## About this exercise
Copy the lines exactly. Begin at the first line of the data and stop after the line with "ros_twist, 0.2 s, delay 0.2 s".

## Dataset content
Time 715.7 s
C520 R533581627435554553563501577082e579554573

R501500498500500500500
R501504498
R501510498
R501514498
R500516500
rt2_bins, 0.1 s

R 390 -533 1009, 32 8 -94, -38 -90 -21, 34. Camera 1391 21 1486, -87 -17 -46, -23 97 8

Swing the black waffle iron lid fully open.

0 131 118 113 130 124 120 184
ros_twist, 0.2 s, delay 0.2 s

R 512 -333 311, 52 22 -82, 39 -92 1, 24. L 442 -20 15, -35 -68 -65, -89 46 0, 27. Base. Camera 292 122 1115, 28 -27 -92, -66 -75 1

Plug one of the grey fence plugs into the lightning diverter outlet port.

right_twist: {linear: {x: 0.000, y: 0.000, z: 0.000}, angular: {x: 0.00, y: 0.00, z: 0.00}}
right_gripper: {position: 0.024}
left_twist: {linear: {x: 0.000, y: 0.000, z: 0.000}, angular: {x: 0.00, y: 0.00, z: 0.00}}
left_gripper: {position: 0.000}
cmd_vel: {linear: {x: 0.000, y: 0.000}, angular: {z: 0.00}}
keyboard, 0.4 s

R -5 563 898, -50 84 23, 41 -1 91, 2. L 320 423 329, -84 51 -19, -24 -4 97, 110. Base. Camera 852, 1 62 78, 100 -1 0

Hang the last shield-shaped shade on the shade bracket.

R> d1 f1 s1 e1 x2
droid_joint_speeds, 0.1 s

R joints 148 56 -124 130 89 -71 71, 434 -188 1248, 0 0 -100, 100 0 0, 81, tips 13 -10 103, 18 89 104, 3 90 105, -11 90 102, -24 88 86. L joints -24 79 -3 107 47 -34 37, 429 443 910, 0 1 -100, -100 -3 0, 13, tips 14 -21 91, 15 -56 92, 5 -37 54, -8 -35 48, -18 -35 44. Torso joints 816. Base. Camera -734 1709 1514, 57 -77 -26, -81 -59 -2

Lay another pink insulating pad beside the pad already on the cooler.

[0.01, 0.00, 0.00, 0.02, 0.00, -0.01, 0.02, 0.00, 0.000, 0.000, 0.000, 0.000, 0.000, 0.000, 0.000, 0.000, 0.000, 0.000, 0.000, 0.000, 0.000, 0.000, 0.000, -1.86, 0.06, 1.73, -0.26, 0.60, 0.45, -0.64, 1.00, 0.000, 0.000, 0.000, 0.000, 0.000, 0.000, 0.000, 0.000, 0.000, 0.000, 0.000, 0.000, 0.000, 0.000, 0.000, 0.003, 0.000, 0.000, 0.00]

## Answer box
Time 715.7 s
C520 R533581627435554553563501577082e579554573

R501500498500500500500
R501504498
R501510498
R501514498
R500516500
rt2_bins, 0.1 s

R 390 -533 1009, 32 8 -94, -38 -90 -21, 34. Camera 1391 21 1486, -87 -17 -46, -23 97 8

Swing the black waffle iron lid fully open.

0 131 118 113 130 124 120 184
ros_twist, 0.2 s, delay 0.2 s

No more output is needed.